De acordo com o IBGE (Instituto Brasileiro de Geografia e Estatística), o Brasil tem atualmente mais de duzentos e quinze milhões de pessoas. As mulheres negras representam 28% da população brasileira, mas apenas nove mulheres negras, das noventa e quatro mulheres que foram eleitas nas eleições brasileiras de 2022, estão a ocupar lugares na Câmara dxs deputadxs.
Jovem leitor/a, a falta de representatividade de mulheres negras no setor educacional e em diversos outros setores, como o político, se trata de uma consequência visível das existências de desigualdades sociais, raciais e de género, que têm vindo a ser alimentadas, estruturalmente, através de ideais políticos ao longo dos séculos. O regime esclavagista no Brasil, iniciado pelos portugueses, no século XVI, a ditadura militar brasileira no século XX e o fascismo português com o seu colonialismo tardio em territórios africanos, no século XX, produziram consequências nos modos de pensar, de sentir e de fazer da supremacia branca, em ambos os países, impossibilitando o desenvolvimento da autonomia de pessoas que integram grupos sociais que foram racializados historicamente e principalmente, das mulheres (negras, indígenas, ciganas…). Enquanto as populações brancas e ricas foram tendo acesso à melhor educação e aos bons empregos, as populações negras e pobres, entre outras populações racializadas e pobres, foram ficando à parte, sem a existência de políticas públicas eficazes. A igualdade racial e de género não é uma realidade nem no Brasil, nem em Portugal.

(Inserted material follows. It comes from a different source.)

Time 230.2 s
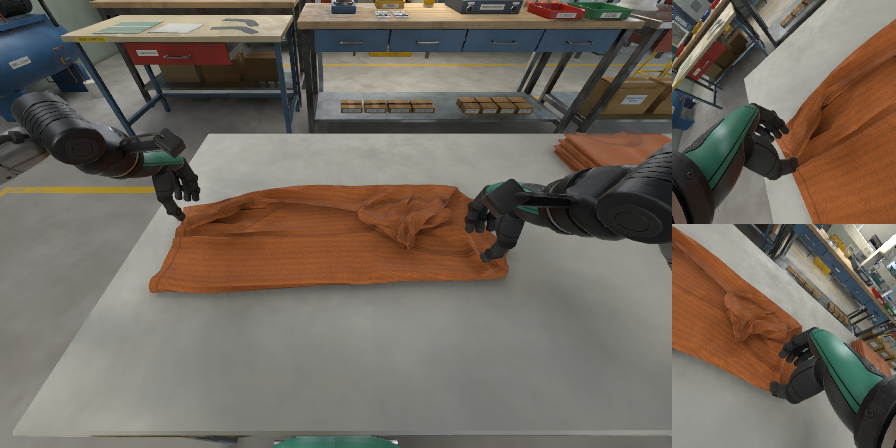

De acordo com o IBGE (Instituto Brasileiro de Geografia e Estatística), o Brasil tem atualmente mais de duzentos e quinze milhões de pessoas. As mulheres negras representam 28% da população brasileira, mas apenas nove mulheres negras, das noventa e quatro mulheres que foram eleitas nas eleições brasileiras de 2022, estão a ocupar lugares na Câmara dxs deputadxs. Em Portugal, segundo o INE (Instituto Nacional de Estatística), somos mais de dez milhões de pessoas. Desconhecemos por completo o valor percentual de representatividade de mulheres não-brancas da população portuguesa, dado que não fazemos uma recolha dos dados étnico-raciais/género da população através dos censos. Atualmente nós temos apenas uma mulher negra a ocupar um lugar enquanto deputada, na Assembleia da República Portuguesa, a deputada Romualda Fernandes.

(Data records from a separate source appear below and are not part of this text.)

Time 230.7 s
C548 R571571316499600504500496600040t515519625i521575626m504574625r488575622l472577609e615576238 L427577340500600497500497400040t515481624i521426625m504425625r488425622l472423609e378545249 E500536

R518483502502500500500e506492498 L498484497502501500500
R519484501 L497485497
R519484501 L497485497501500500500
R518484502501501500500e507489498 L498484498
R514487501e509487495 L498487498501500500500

Mesmo tendo acesso às mesmas oportunidades, como o acesso à formação escolar obrigatória, por exemplo, se partimos para a escola vindxs de circunstâncias sociais totalmente diferenciadas e, por vezes, adversas (violência psicológica, violência física, violência patrimonial, fome, problemas de saúde, orfandade…) e passarmos a enfrentar ainda mais violências (racismo, xenofobia, aporofobia, misoginia, invisibilidade…), ao sermos enquadrados no critério do mérito, como se todxs tivéssemos partido dos mesmos lugares, muitxs de Nós, estaremxs totalmente desprotegidxs no sistema educacional e futuramente no sistema laboral.

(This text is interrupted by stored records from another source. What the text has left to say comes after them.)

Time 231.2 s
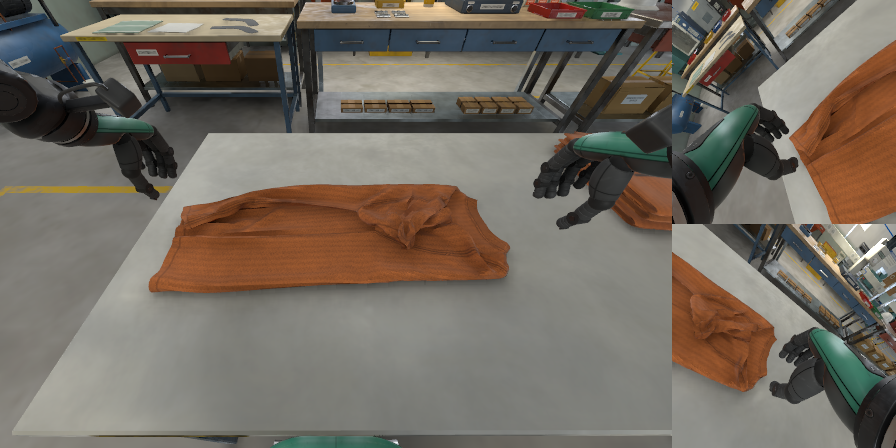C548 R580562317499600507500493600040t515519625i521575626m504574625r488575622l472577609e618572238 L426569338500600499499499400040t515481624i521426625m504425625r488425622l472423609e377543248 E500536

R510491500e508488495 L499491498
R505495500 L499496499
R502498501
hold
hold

Em 2020, no Brasil, em meio ao contexto social e político que não foi um dos melhores (governo Bolsonaro + Covid-19), das 80.115 pessoas formadas em mestrados e doutoramentos nas universidades brasileiras , apenas 2.746 pessoas negras se tornaram mestres ou doutoras (Revista da FAPESP). Em Portugal, desconhecemos por completo tais dados!
É do modo que, jovem leitor/a, tudo em Portugal, ainda está por conhecer. Portanto, estudar com zelo, é o melhor caminho, a fim de que possamos melhor compreender os diferentes mundos por onde vamos habitando.